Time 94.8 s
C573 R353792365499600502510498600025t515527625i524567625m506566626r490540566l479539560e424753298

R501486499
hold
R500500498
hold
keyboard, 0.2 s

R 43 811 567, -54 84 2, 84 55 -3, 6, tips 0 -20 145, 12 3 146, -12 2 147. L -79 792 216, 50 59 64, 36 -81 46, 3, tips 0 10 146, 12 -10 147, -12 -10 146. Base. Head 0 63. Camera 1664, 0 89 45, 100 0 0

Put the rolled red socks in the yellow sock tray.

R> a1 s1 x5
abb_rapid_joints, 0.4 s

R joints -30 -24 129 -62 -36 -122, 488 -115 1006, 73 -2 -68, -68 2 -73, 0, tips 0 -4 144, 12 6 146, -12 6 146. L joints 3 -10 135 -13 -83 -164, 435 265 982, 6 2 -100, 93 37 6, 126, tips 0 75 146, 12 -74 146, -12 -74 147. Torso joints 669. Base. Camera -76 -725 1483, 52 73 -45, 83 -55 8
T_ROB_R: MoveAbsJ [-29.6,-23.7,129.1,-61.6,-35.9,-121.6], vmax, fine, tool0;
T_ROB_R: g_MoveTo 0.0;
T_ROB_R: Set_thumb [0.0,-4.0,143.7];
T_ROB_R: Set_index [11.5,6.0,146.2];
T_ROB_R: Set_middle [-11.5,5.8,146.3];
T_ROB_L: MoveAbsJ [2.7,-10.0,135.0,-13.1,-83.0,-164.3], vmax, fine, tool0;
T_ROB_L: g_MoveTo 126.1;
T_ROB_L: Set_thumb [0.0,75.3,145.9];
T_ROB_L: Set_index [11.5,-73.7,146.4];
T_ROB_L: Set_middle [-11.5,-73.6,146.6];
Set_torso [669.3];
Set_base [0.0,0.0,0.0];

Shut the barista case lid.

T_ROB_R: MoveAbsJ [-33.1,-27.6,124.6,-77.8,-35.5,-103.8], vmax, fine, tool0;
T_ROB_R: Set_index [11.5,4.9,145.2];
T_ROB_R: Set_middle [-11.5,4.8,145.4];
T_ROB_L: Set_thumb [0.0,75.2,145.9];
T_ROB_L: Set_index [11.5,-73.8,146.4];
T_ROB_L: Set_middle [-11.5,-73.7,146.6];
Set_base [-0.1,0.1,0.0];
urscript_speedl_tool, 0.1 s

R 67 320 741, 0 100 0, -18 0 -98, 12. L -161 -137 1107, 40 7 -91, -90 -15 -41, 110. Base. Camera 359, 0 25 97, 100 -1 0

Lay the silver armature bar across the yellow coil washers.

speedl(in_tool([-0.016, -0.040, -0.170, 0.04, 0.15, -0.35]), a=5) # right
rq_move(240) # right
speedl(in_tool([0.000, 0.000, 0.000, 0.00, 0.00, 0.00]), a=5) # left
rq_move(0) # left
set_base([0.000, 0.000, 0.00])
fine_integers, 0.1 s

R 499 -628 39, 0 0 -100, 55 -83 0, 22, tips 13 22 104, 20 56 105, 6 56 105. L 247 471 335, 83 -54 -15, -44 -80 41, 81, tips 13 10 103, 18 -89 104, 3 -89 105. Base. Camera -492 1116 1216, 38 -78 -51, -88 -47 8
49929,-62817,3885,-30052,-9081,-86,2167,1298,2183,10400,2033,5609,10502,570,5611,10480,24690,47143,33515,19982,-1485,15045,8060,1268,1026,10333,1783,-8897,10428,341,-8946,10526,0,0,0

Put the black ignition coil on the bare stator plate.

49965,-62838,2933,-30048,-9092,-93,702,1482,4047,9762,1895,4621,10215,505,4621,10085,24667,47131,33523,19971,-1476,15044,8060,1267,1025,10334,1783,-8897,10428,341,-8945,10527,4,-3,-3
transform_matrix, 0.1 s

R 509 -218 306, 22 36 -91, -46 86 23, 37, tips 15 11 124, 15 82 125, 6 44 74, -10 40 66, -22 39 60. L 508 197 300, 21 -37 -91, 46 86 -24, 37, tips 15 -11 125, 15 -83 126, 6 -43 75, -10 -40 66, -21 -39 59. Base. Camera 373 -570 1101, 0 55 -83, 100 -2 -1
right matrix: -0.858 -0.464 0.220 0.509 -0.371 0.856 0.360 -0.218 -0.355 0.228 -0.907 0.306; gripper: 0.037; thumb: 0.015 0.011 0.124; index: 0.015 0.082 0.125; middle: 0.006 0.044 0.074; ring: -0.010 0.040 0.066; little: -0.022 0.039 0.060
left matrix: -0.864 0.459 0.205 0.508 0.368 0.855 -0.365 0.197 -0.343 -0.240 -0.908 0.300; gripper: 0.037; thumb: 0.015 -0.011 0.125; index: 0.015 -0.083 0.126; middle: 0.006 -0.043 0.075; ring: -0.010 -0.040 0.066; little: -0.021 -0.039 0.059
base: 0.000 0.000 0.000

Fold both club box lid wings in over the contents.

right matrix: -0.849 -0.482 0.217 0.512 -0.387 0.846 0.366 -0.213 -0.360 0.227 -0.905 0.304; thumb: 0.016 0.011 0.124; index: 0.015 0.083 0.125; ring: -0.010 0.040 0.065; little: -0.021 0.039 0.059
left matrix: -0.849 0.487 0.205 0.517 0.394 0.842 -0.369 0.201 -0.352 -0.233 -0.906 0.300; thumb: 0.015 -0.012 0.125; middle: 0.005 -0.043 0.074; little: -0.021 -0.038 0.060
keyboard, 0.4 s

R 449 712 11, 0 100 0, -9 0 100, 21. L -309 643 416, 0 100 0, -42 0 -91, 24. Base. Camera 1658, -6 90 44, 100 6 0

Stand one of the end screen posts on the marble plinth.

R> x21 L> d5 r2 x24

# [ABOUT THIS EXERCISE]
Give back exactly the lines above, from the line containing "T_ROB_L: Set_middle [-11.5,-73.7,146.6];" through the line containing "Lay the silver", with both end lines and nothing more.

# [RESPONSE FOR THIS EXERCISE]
T_ROB_L: Set_middle [-11.5,-73.7,146.6];
Set_base [-0.1,0.1,0.0];
urscript_speedl_tool, 0.1 s

R 67 320 741, 0 100 0, -18 0 -98, 12. L -161 -137 1107, 40 7 -91, -90 -15 -41, 110. Base. Camera 359, 0 25 97, 100 -1 0

Lay the silver armature bar across the yellow coil washers.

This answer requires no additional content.